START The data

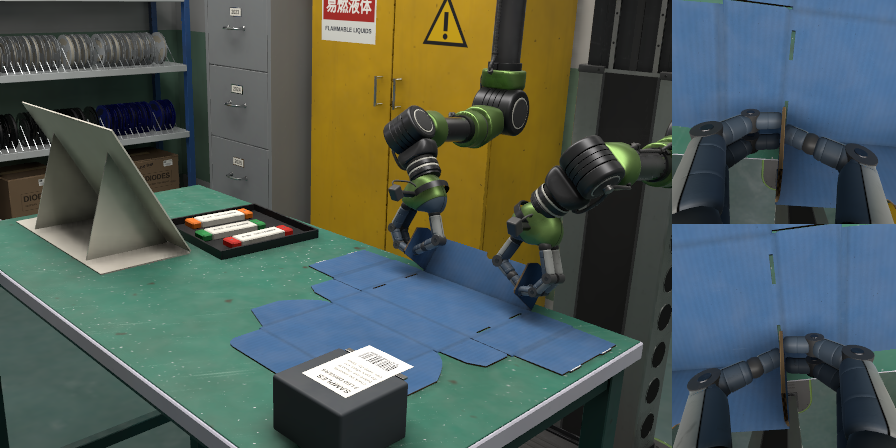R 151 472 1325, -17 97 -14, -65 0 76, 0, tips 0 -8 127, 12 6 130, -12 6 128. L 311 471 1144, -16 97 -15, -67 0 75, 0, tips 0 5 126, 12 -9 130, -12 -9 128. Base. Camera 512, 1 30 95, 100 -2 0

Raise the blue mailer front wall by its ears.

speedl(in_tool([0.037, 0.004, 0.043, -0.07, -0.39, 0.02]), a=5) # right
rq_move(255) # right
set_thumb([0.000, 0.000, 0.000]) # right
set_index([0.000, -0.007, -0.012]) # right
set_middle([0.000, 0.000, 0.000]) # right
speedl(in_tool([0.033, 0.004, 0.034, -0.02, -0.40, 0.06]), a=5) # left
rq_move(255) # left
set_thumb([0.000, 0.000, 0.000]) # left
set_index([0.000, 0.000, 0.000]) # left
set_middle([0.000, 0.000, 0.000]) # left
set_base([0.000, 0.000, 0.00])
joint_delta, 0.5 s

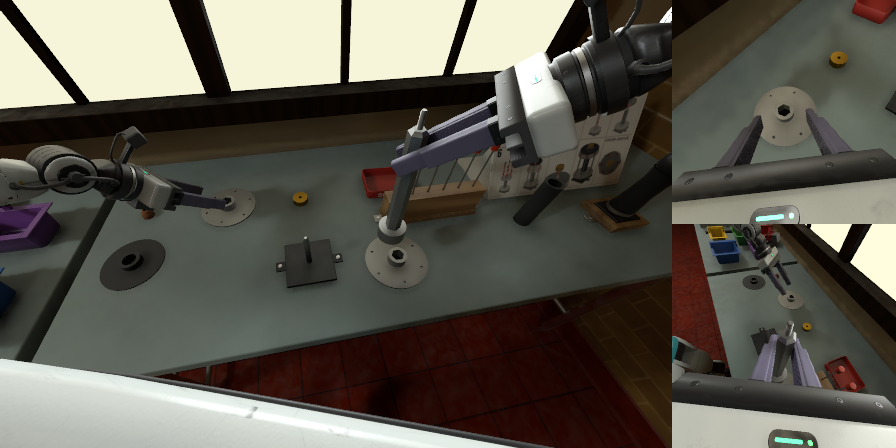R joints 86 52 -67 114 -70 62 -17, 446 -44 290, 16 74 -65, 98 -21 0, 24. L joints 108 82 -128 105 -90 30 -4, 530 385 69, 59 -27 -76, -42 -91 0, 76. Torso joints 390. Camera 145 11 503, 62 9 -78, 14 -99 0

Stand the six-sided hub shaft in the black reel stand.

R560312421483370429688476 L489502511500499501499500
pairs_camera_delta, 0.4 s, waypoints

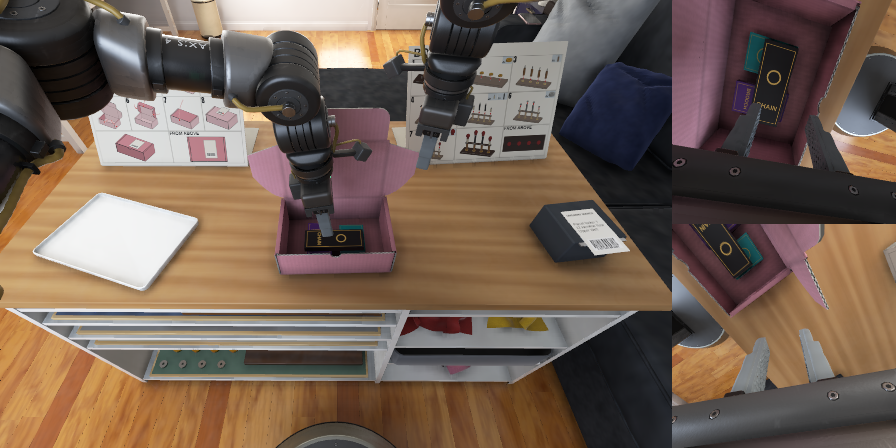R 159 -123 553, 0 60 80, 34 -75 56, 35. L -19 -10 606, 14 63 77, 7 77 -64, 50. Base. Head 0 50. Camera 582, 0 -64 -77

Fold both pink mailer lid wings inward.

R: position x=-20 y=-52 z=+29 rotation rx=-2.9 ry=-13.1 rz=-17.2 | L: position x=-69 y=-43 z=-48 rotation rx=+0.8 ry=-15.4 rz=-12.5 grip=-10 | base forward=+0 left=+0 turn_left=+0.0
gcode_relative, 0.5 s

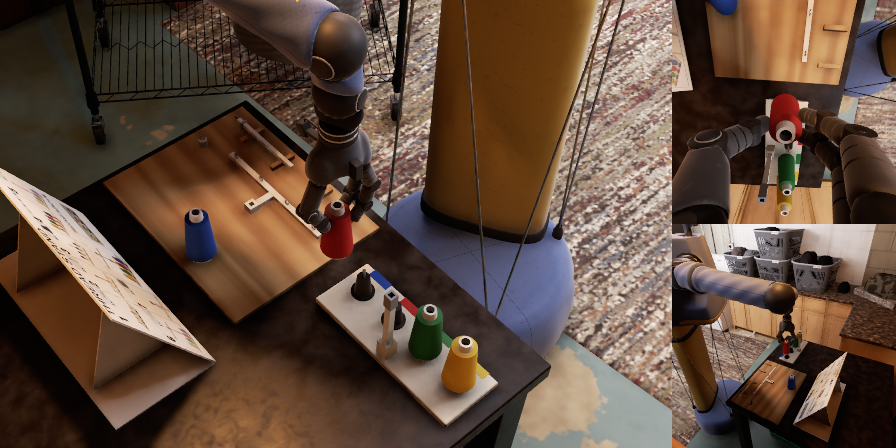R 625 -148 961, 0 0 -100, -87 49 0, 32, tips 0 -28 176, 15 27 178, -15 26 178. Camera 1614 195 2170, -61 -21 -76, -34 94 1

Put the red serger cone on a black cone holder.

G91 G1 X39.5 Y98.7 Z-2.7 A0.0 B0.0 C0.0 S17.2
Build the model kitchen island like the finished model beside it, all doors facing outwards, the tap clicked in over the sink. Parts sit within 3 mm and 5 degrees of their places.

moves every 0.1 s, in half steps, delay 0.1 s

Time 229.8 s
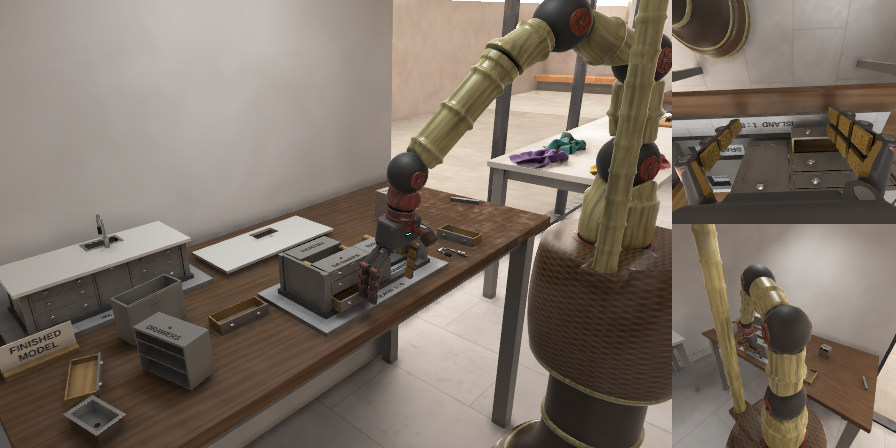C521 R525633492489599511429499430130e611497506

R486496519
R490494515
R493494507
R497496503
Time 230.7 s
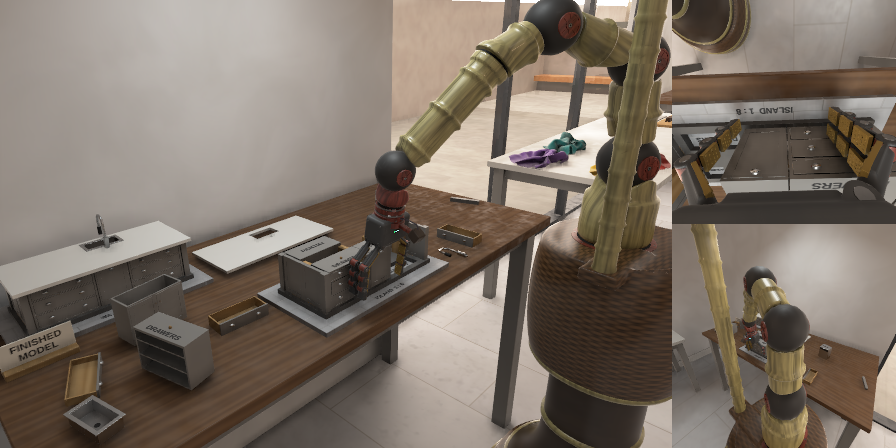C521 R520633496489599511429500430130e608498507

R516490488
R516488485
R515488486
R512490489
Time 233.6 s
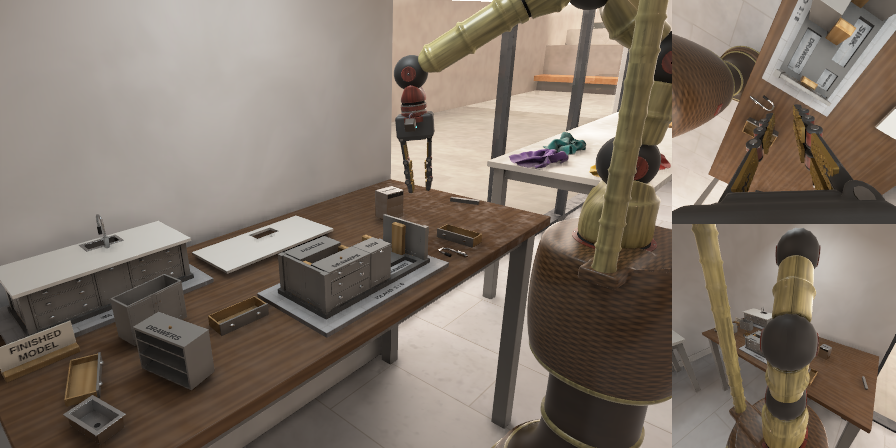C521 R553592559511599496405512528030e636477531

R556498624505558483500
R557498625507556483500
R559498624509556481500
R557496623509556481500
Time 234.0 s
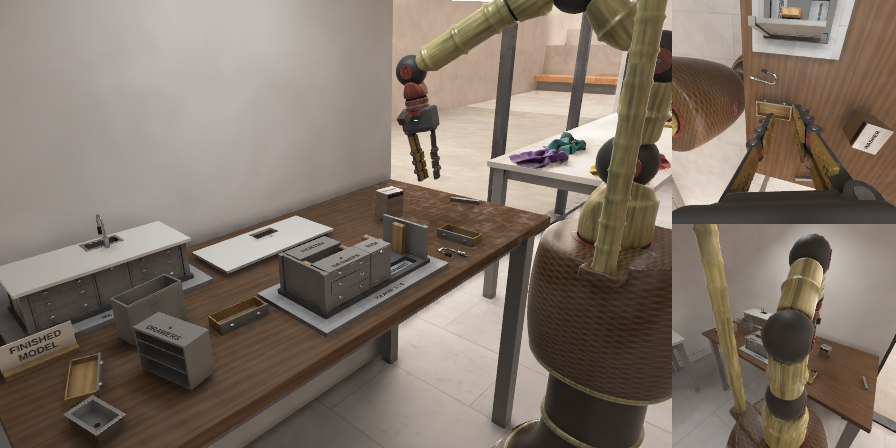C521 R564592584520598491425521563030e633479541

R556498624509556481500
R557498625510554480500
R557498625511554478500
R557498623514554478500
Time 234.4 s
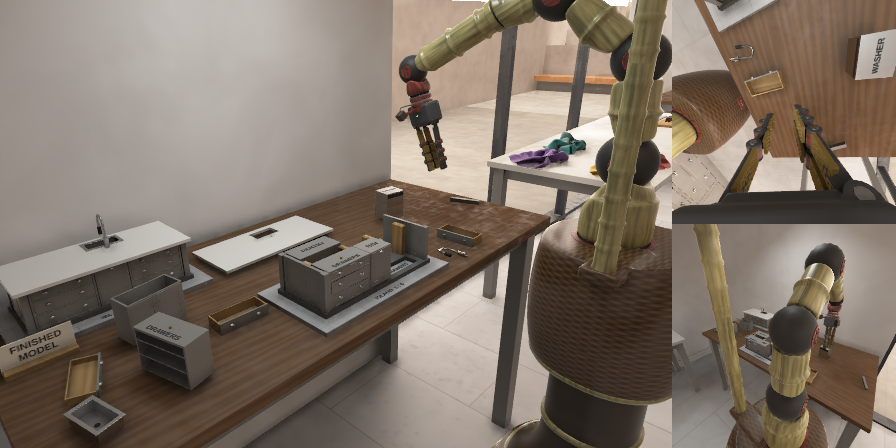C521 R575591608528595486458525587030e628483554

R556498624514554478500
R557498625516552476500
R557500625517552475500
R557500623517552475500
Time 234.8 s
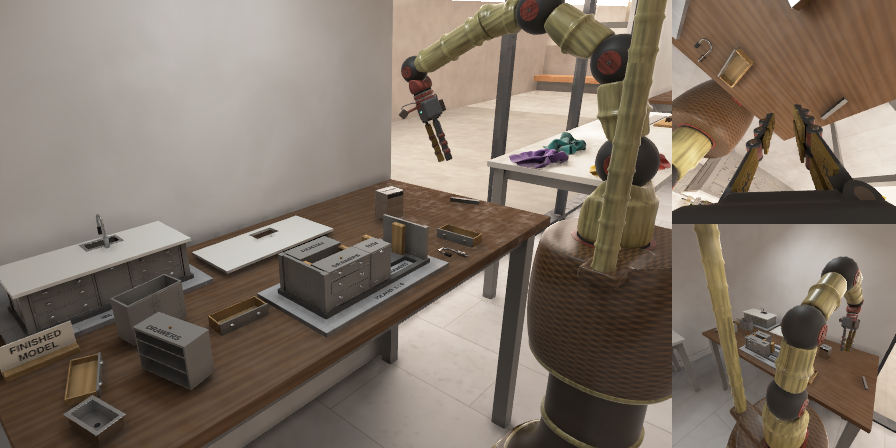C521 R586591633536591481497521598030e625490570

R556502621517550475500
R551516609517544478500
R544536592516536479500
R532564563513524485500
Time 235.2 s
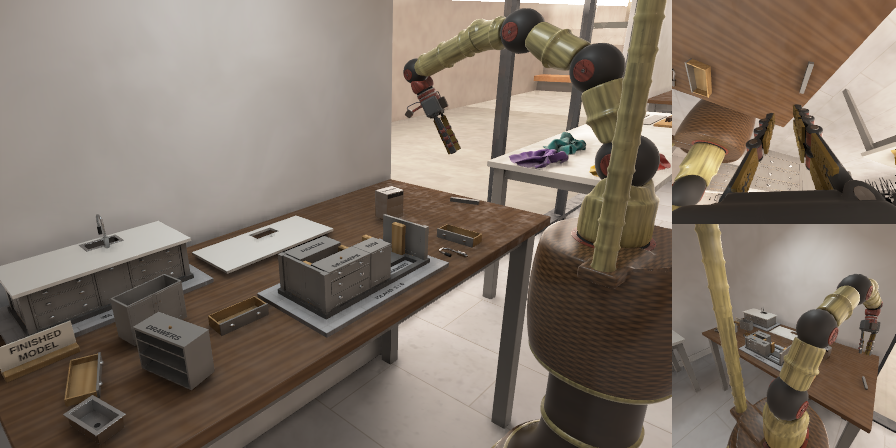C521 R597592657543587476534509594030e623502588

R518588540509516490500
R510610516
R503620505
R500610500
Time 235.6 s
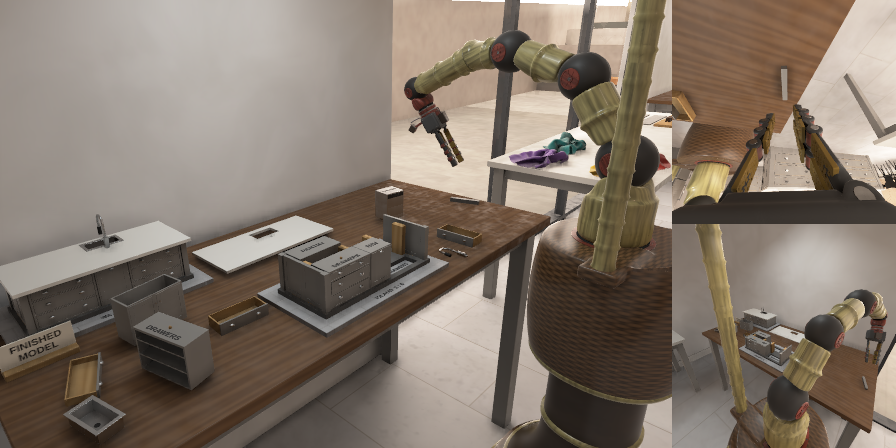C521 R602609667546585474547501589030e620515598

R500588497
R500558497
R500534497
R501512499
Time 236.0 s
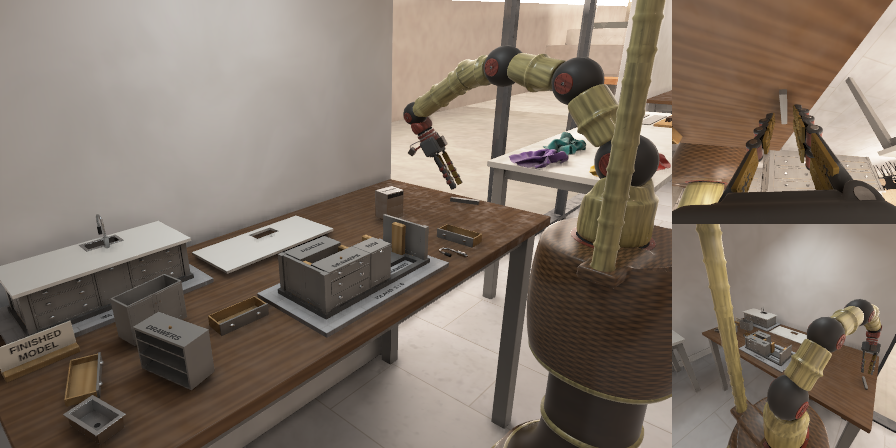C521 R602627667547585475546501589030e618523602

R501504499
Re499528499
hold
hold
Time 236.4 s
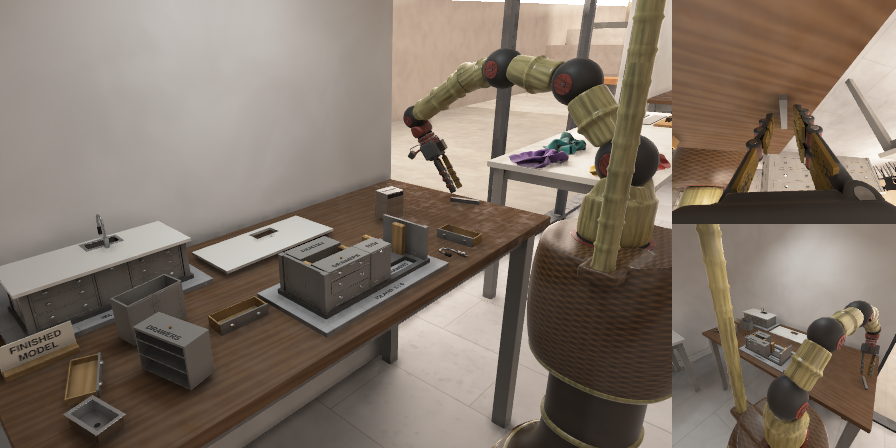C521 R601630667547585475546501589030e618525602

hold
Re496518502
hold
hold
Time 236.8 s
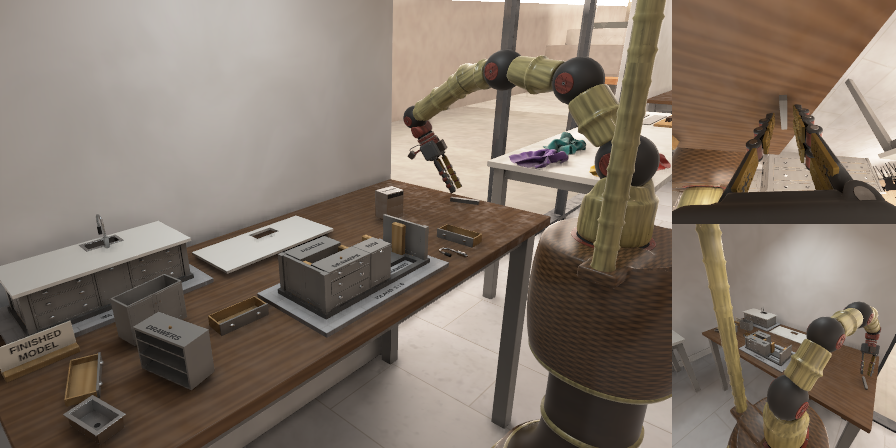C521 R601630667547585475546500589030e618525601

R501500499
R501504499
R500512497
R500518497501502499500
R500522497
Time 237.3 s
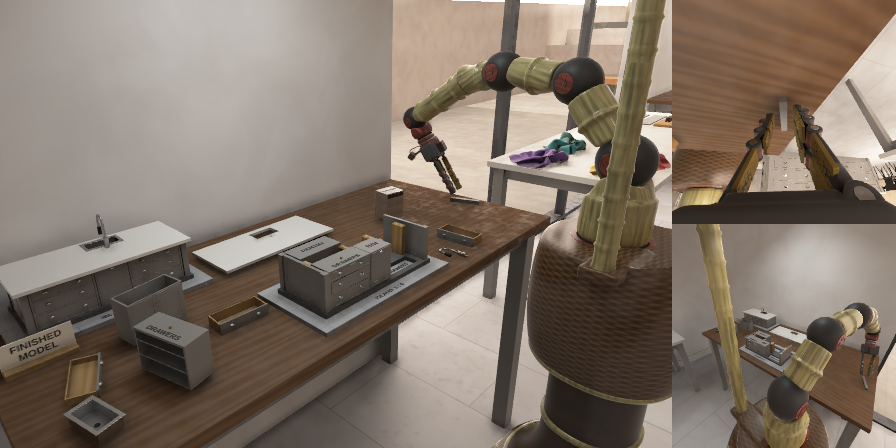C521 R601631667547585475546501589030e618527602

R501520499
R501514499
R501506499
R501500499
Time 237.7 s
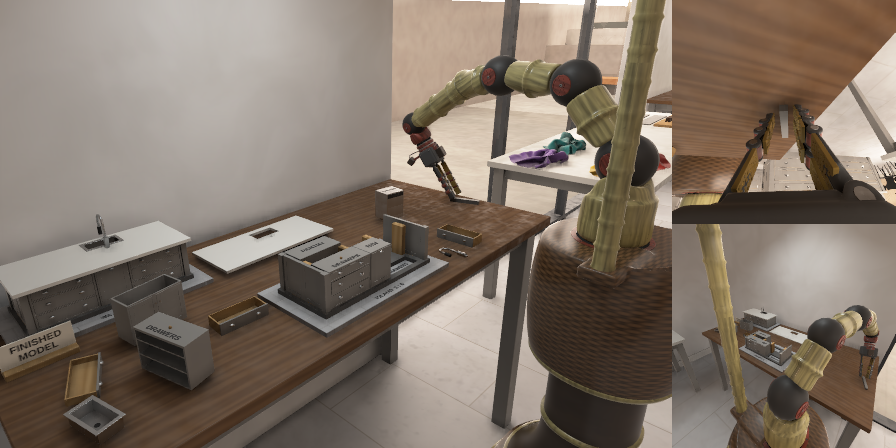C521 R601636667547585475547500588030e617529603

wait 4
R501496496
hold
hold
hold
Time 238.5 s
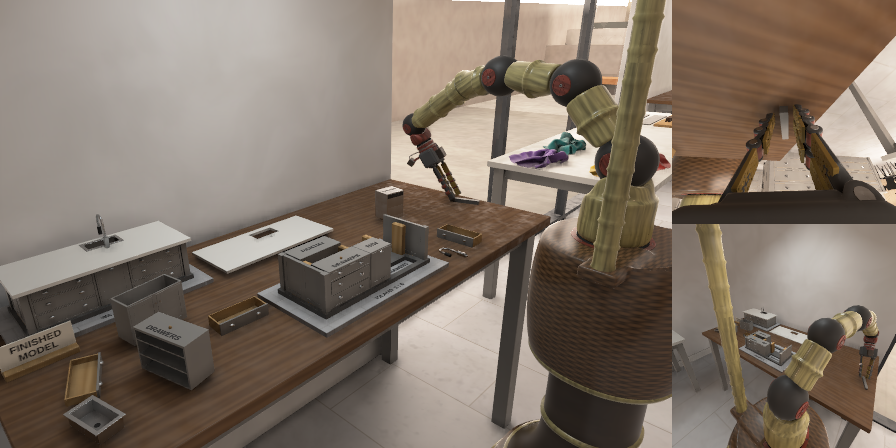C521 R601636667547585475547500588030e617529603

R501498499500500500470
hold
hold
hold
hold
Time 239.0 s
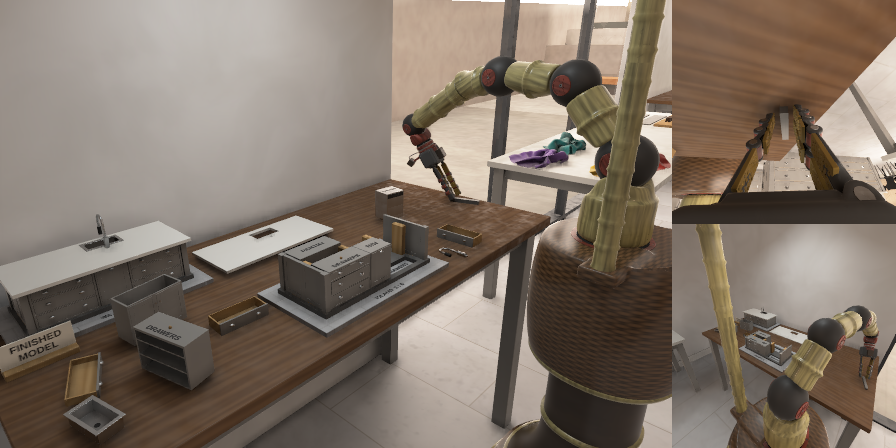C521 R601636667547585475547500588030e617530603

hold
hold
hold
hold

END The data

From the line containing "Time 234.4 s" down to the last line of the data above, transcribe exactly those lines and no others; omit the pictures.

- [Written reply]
Time 234.4 s
C521 R575591608528595486458525587030e628483554

R556498624514554478500
R557498625516552476500
R557500625517552475500
R557500623517552475500
Time 234.8 s
C521 R586591633536591481497521598030e625490570

R556502621517550475500
R551516609517544478500
R544536592516536479500
R532564563513524485500
Time 235.2 s
C521 R597592657543587476534509594030e623502588

R518588540509516490500
R510610516
R503620505
R500610500
Time 235.6 s
C521 R602609667546585474547501589030e620515598

R500588497
R500558497
R500534497
R501512499
Time 236.0 s
C521 R602627667547585475546501589030e618523602

R501504499
Re499528499
hold
hold
Time 236.4 s
C521 R601630667547585475546501589030e618525602

hold
Re496518502
hold
hold
Time 236.8 s
C521 R601630667547585475546500589030e618525601

R501500499
R501504499
R500512497
R500518497501502499500
R500522497
Time 237.3 s
C521 R601631667547585475546501589030e618527602

R501520499
R501514499
R501506499
R501500499
Time 237.7 s
C521 R601636667547585475547500588030e617529603

wait 4
R501496496
hold
hold
hold
Time 238.5 s
C521 R601636667547585475547500588030e617529603

R501498499500500500470
hold
hold
hold
hold
Time 239.0 s
C521 R601636667547585475547500588030e617530603

hold
hold
hold
hold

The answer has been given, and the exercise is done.